The run-up in commodities prices has been a long one. And it shows no signs of abating.
As a Money Morning reader, you know that we predicted this run-up. Back in October 2007, for instance, we told readers to buy gold - when it was trading at $770 an ounce. Those of you who followed our advice have done quite well.
But now it's time to make a new prediction.
The run-up in commodities prices isn't going to end. But it is going to change.
You see, commodities are going to break into two distinct groups: Traditional inflation hedges, such as gold, and big industrial commodities, such as coal.
Going forward, the industrial path will be the one that investors will want to travel for maximum profit. Here's the No. 1 way to play what we're calling "the commodities boom of 2011."
The Lowdown on the Commodities Run-Up
With commodities such as silver and gold, the prices are based on speculative demand. During the current run-up, loose global monetary conditions and the fear of inflation have served as the catalyst for record prices. For the last two years, governments around the world have used monetary policy as a tool to prop up their economies after the financial crash. That has pushed up gold and silver prices: The increase in the yellow metal has been moderate, albeit steady, while silver has doubled in the last 18 months.
However, interest rates are now rising in many countries, as central banks work to head off inflationary pressures. In both Britain and the Eurozone, interest-rate increases are quite close - in Britain, where inflation has already appeared there at the 4% - 5% level, and in the Eurozone, because the managers of the European Central Bank (ECB) are monetarily quite conservative.
It is already fairly unlikely that U.S. Federal Reserve Chairman Ben S. Bernanke will succeed in imposing another period of "quantitative easing" - involving large-scale purchases of U.S. Treasury bonds - after the current "QE" program expires in June.
By the fourth quarter, inflation stemming from the world's rising commodity prices may penetrate the notoriously insensitive price reports from the U.S. Bureau of Labor Statistics (BLS). If that happens, Bernanke & Co. may be forced to start increasing interest rates by the end of this year - although the Fed chairman will no doubt do his best to delay and limit the process, as he and predecessor Alan Greenspan did from 2004 - 06.
With monetary policy gradually getting tighter - and trillions of fewer dollars in liquidity sloshing around the global economy - the upward pressure on gold and silver prices will decrease, although those won't disappear immediately.
At the other end of the commodities spectrum - in food commodities and bulky commodities such as iron ore - the trajectory will be different.
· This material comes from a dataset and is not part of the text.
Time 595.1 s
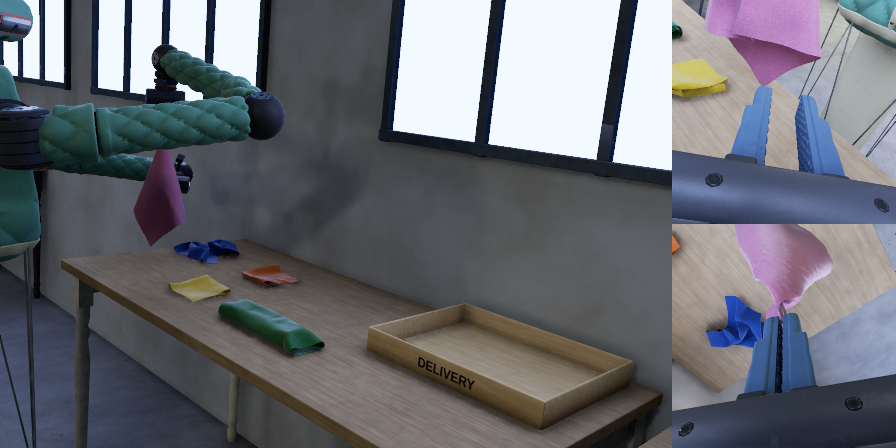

With this group of commodities, the primary upward catalyst won't be global monetary policy; it will be the rapid growth in emerging-market economies.
Emerging-market consumers, whose incomes are rapidly growing, are nevertheless poorer than Western consumers and do not have the basic goods that are associated with modern affluence. Hence, those newly minted middle-class consumers are now buying modern apartments, automobiles, kitchen appliances and a host of other items that, unlike electronic gadgetry, require large amounts of such basic materials as iron and steel to manufacture.
Since demand for basic industrial commodities is driven by emerging-market consumers - and not by monetary policy - there is relatively little speculative activity in coal or iron ore. Instead, the demand is industrial in nature.
This is an important distinction for prospective investors. You see, price increases driven by industrial demand are likely to persist longer than those that were speculative in nature, particularly since it's not at all likely that modest interest-rate increases will kill off the growth that we're seeing in emerging-market economies.